Pernah terjadi konflik antar nelayan Desa Wedung dengan Desa Purworejo dan Desa Morodemak, penyebabnya adalah karena alat tangkap apokat yang

merusak lingkungan. Seharusnya pihak aparat yang berwajib sering-sering melakukan operasi rasia apokat, agar nelayan kecil tidak dirugikan. Pernah ada juga yang mendatangi Koramil, namun jawaban yang didapatkan: “memang lautan Indonesia itu kalau diambil orang Indonesia sendiri tidak apa-apa”. Ketika seorang nelayan bertemu dengan petugas AIRUD di TPI, dia ceritakan perkataan anggota Koramil tadi, dan nelayan tadi berkomentar:”kenapa saya tidak diperbolehkan menangkap ikan dengan bom, padahal saya juga masyarakat Indonesia”. Kemudian petugas AIRUD tadi berjanij akan melakukan rasia.

Bagi nelayan, masalah rejeki itu berada di tangan Allah, namun masalahnya jadi lain. Ketika nelayan melaut menebar jaring untuk menangkap ikan, ternyata disebelahnya sudah ada kapal mini trawl apokat yang sudah menguras ikan di tempat nelayan tersebut menangkap ikan.
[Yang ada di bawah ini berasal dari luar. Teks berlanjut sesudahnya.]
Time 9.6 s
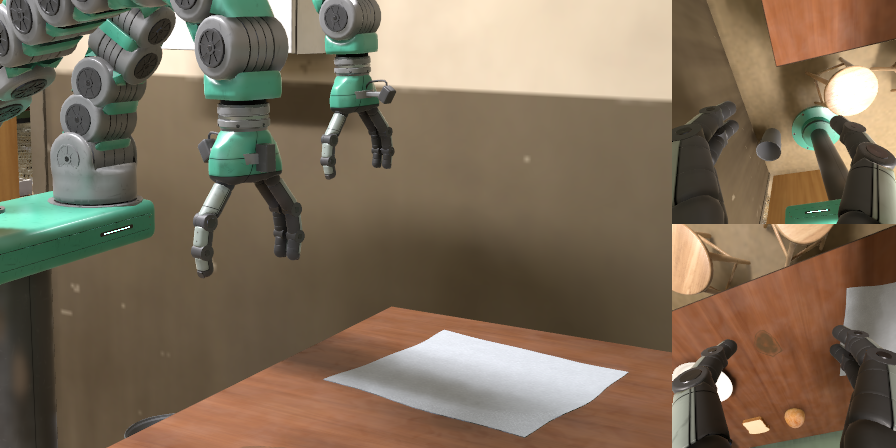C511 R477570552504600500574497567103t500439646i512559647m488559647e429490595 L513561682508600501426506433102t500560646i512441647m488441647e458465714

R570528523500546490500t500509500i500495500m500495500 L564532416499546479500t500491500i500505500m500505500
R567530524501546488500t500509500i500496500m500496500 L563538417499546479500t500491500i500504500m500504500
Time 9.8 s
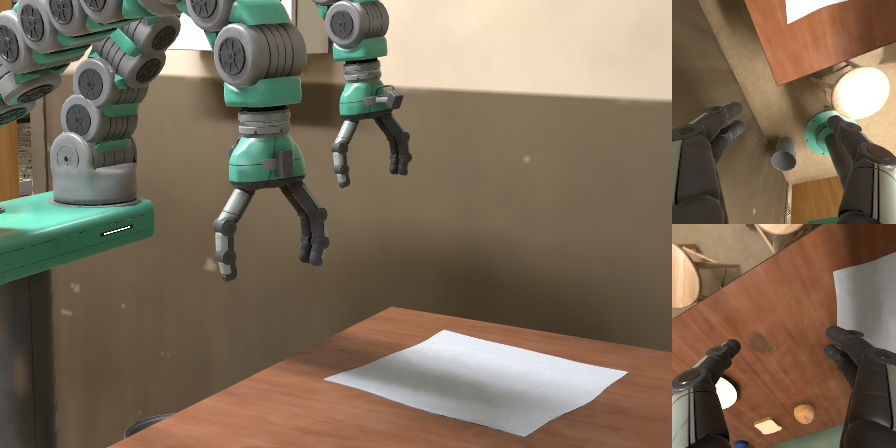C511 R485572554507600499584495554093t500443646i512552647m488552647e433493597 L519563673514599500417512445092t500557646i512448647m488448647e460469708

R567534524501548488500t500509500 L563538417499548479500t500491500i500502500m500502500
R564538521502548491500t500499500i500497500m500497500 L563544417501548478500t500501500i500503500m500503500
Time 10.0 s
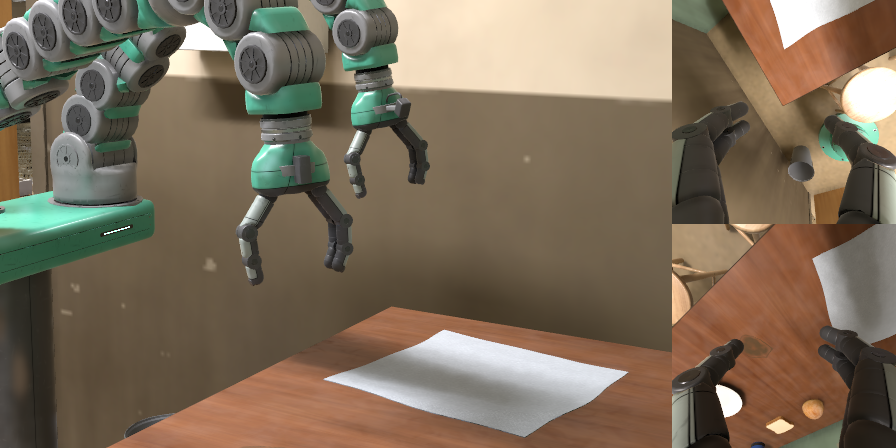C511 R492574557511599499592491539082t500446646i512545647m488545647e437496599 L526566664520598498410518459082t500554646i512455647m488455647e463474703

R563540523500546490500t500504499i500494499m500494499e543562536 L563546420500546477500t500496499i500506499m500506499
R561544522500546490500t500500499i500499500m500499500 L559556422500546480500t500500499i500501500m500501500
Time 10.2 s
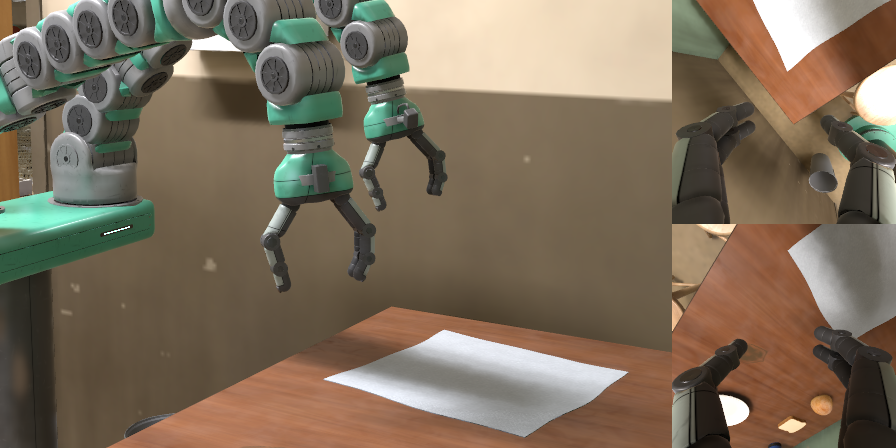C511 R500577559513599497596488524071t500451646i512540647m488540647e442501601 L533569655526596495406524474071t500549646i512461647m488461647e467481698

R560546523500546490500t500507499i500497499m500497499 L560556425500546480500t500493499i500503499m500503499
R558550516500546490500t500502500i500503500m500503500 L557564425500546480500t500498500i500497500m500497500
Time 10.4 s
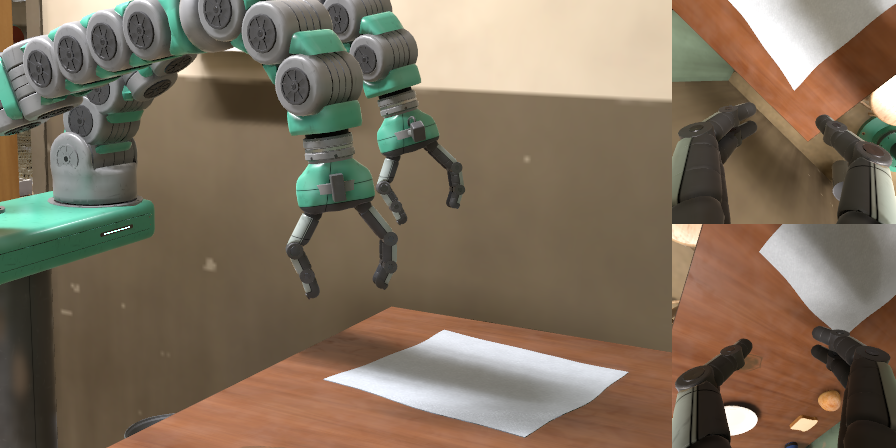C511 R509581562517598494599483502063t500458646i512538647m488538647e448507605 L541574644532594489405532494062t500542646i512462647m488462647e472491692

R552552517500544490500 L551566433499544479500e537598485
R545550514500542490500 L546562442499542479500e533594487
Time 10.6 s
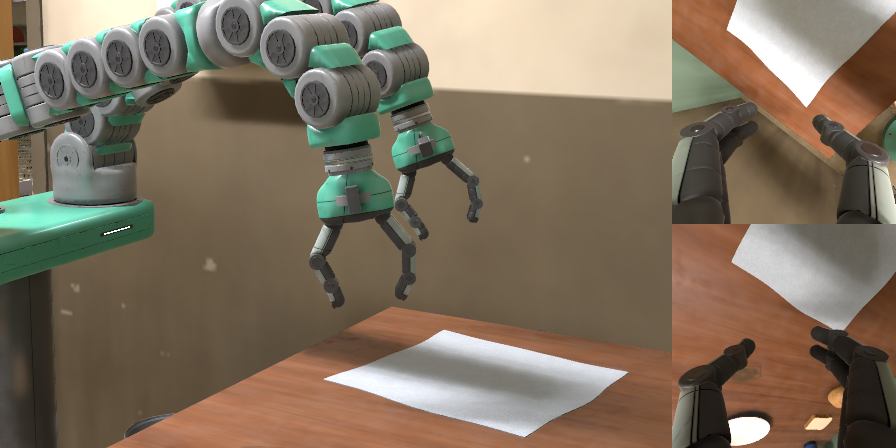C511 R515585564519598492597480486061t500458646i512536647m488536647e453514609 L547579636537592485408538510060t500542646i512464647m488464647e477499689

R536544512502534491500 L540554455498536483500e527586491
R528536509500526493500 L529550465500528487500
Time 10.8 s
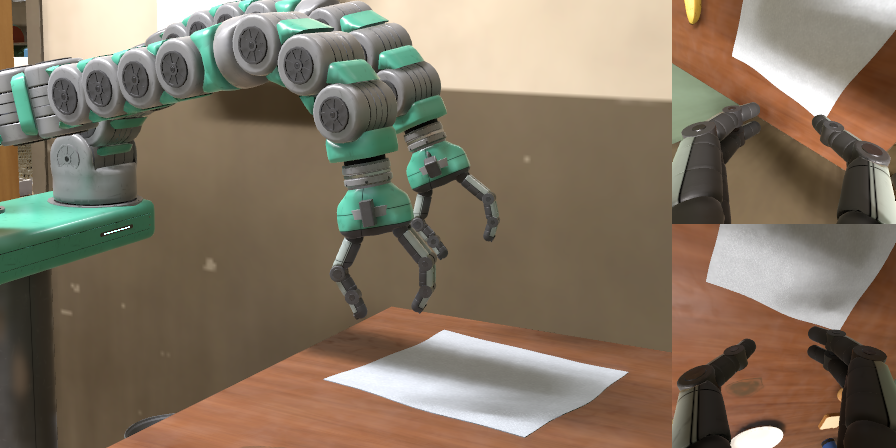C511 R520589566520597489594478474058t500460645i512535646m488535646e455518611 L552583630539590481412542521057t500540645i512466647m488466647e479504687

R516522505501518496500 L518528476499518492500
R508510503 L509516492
Bahkan pernah terjadi tabrakan antara perahu nelayan kecil dengan kapal mini trawl apokat, lalu mereka lari tidak bertanggung jawab.

Pemerintah sebetulnya sudah melarang alat tangkap mini trawl berupa

apokat dan cantrang, namun ternyata larangan pemerintah tersebut tidak mempan, karena alat tersebut masih berkeliaran dan merugikan nelayan kecil, karena pemerintah tidak ada sanksi dan tindakan tegas. Sebetulnya kalau alat tangkap

apokat dan cantrang dilarang dan tidak beroperasi di perairan Jawa Tengah, nelayan kecil tidak akan kelaparan. Sebetulnya nelayan mini trawl berupa apokat

dan cantrang, kalau dilakukan operasi rasia oleh pihak aparat keamanan itu takut. Ada kasus ketika dilakukan operasi rasia oleh DKP, saat itu ada nelayan yang memakai alat tangkap mini trawl apokat tertangkap, temannya yang mengetahui, langsung lari sambil memotong alat tangkap apokat lain yang masih ada.
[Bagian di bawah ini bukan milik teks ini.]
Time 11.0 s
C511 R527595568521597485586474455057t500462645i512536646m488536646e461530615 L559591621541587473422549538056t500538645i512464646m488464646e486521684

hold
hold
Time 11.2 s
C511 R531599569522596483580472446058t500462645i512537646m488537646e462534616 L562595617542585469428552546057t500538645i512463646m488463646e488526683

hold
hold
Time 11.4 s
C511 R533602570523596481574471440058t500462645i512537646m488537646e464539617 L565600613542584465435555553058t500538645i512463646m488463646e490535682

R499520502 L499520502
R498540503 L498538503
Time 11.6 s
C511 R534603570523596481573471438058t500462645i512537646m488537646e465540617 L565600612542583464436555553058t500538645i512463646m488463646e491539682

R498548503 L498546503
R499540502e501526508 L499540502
Selama masih ada alat tangkap mini trawl apokat, nasib nelayan sangat menderita. Pernah dari Dinas Perikanan membuat tanda rambu-rambu batas beroperasinya alat tangkap apokat yang tidak boleh melebihi rambu-rambu itu. Oleh nelayan mini trawl apokat, semua rambu-rambu itu dibuang dengan ditarik 5 unit kapal mini trawl apokat. Padahal jumlah rambu-rambu itu banyak sekali dan biayanya mahal, selain itu bisa untuk rumpon-rumpon untuk mengundang ikan. Akhirnya dihabisi oleh nelayan mini trawl apokat.